Early project note
Sparse Autoencoders for Geospatial Foundation Models: Early Experiments
Exploring whether sparse features can help inspect Prithvi-EO-2.0 representations.
This is an early project note, not a peer-reviewed result. The interpretations below should be read as candidate explanations rather than definitive semantic labels.
Motivation
Geospatial foundation models are becoming useful building blocks for Earth observation tasks such as land-cover mapping, environmental monitoring, disaster response, and infrastructure analysis. These systems can absorb large volumes of multi-spectral satellite data, but that also makes their internal representations difficult to inspect.
Interpretability matters in this setting because mistakes are rarely just abstract model errors. A model may latch onto cloud artifacts, seasonal patterns, sensor effects, geography-specific cues, or land-cover imbalance. For Earth observation, understanding what the model appears to represent can help us debug failure modes before they enter downstream workflows.
Experiment snapshot
encoder.blocks.6
[4, 6, 256, 256]
d_hidden=4096, k=64
My interest is in the intersection of mechanistic interpretability and geospatial AI. Sparse autoencoders have been useful for studying internal features in language models. I wanted to see whether a similar approach could give a practical inspection tool for geospatial foundation models.
Why SAEs for geospatial foundation models?
Sparse autoencoders try to represent dense model activations using a larger set of sparse features. If a feature activates on a coherent set of image patches, it becomes a candidate handle for interpretation.

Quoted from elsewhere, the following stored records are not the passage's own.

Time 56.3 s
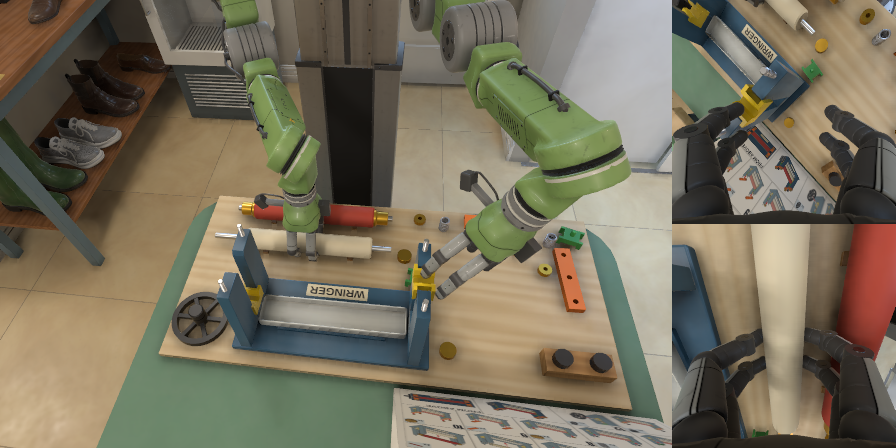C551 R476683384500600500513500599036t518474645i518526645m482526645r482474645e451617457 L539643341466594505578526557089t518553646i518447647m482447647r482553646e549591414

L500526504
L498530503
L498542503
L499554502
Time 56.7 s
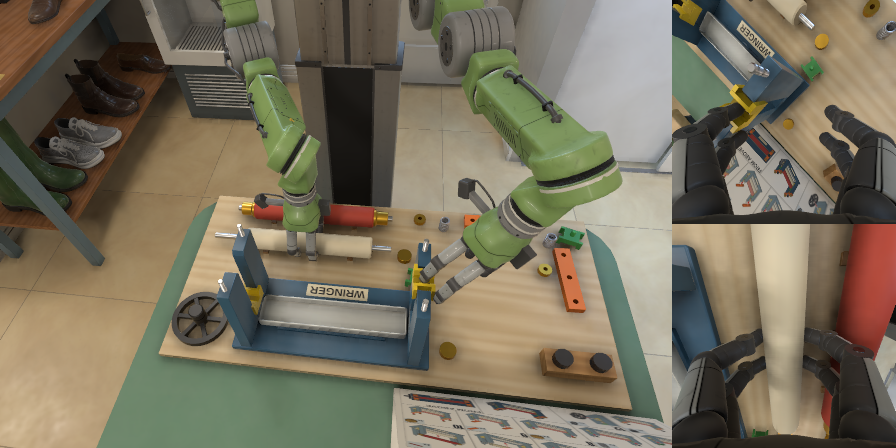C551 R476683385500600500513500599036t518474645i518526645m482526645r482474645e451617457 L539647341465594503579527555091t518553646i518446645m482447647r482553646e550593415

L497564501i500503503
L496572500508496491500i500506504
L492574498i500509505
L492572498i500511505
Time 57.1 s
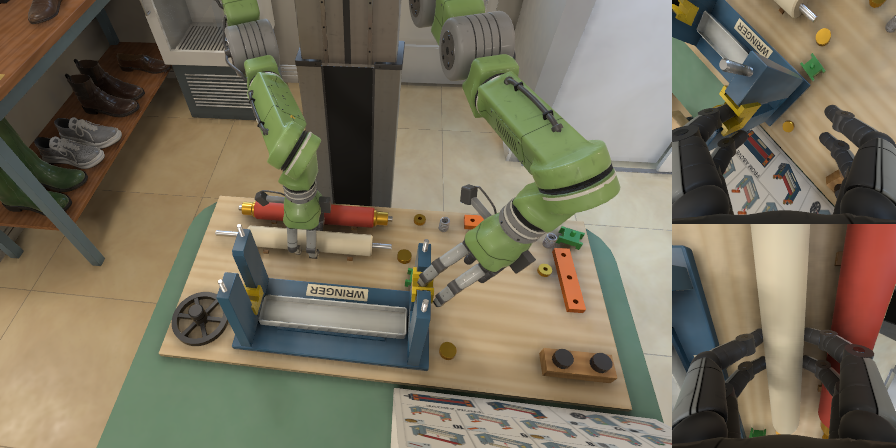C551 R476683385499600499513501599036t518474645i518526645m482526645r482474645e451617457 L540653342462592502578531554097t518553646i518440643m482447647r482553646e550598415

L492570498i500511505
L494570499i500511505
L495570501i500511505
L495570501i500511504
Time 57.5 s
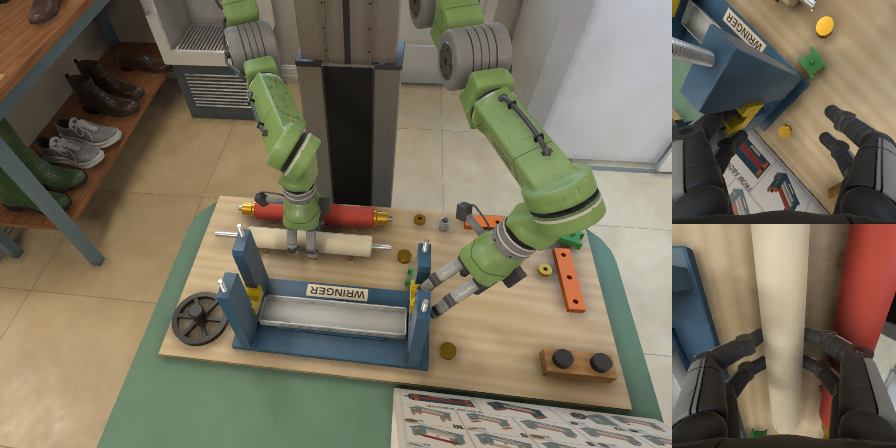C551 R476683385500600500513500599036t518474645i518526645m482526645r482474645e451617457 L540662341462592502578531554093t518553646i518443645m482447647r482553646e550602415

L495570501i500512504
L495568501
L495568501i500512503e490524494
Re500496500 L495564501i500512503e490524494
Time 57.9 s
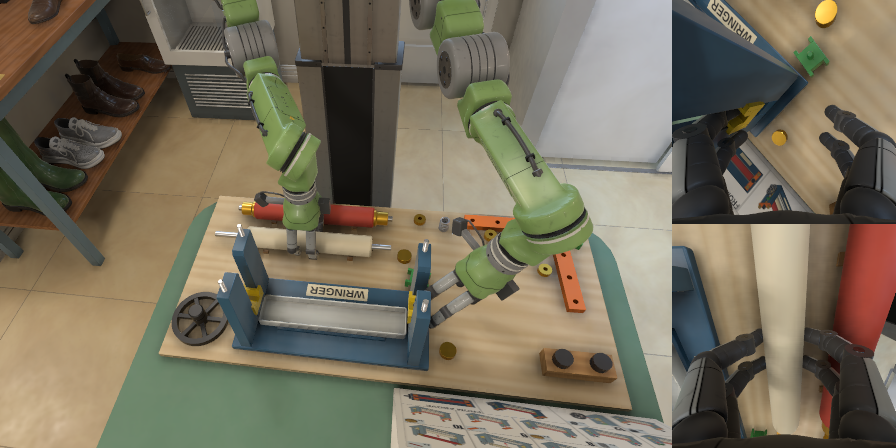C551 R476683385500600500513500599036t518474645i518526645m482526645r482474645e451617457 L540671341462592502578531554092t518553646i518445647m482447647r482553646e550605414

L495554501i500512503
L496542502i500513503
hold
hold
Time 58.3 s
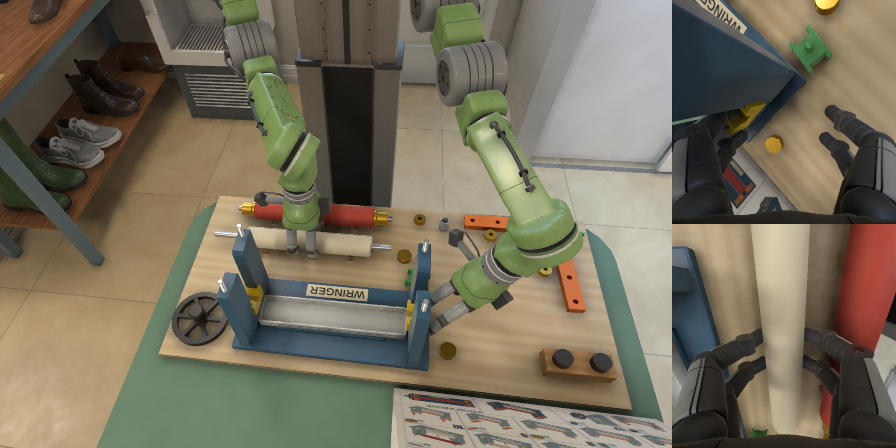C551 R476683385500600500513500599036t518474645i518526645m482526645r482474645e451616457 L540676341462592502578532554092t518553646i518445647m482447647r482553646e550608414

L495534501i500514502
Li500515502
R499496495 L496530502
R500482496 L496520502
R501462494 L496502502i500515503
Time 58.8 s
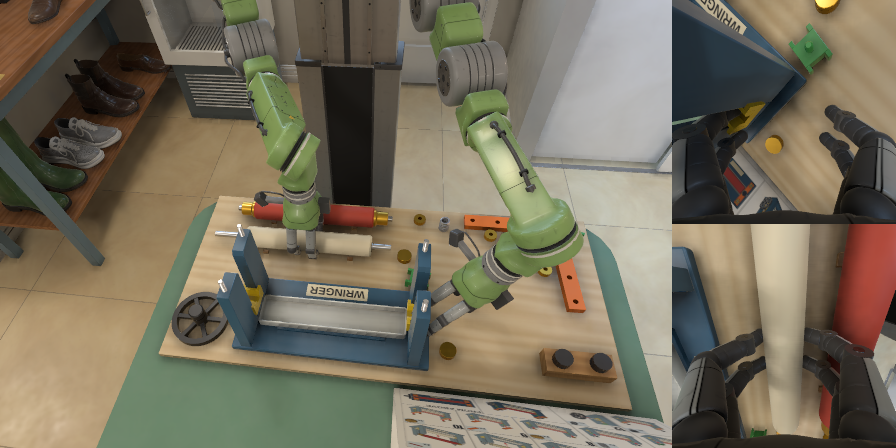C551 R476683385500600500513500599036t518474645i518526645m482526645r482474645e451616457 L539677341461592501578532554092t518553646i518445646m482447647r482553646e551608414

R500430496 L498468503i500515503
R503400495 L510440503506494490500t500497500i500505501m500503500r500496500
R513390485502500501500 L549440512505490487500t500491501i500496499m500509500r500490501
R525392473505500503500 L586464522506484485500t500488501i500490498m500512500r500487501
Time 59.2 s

This is not exactly the same problem as LLM interpretability. Satellite models operate over spatial patches, multiple spectral bands, sensor-specific artifacts, and geographic context. RGB images are only part of the story: NIR, SWIR, NDVI, NDWI, brightness, and texture can all matter. That makes qualitative inspection useful, but incomplete.
The goal here is modest: find candidate sparse features, inspect where they activate, compare them against simple remote-sensing statistics, and test whether ablating them changes the SAE-reconstructed representation more than a random active feature.
A standard ReLU+L1 SAE produced features that were too dense in early experiments. Switching to a Top-K SAE gave more controlled sparsity by forcing only a fixed number of latent features to be active for each patch token.
First observations
The most useful signal came from combining visual inspection with quantitative checks. Some features appeared visually coherent in top-activating patches, but RGB alone was not enough to support an interpretation. For several features, SWIR brightness, edge density, or texture statistics were more informative than the visible image.
I also found that ablation was a useful sanity check. Ablating selected SAE features changed reconstructed Prithvi representations more than ablating random active features. This does not show downstream task behavior changed. It only measures changes in SAE-reconstructed representation space.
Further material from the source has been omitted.